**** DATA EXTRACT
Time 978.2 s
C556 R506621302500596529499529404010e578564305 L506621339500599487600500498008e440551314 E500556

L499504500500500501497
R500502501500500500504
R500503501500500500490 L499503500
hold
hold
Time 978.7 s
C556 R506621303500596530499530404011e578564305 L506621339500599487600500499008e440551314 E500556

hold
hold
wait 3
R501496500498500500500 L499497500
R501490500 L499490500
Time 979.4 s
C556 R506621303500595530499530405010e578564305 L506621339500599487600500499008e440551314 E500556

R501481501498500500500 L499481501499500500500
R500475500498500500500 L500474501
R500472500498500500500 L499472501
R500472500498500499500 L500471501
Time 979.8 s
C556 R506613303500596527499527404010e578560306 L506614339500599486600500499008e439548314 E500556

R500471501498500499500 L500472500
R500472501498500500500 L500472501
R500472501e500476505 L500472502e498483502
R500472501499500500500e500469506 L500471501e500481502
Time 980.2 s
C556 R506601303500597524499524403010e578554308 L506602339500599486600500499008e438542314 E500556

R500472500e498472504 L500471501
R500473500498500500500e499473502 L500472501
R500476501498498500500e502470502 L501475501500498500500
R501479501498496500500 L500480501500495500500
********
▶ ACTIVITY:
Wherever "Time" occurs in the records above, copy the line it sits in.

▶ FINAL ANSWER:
Time 978.2 s
Time 978.7 s
Time 979.4 s
Time 979.8 s
Time 980.2 s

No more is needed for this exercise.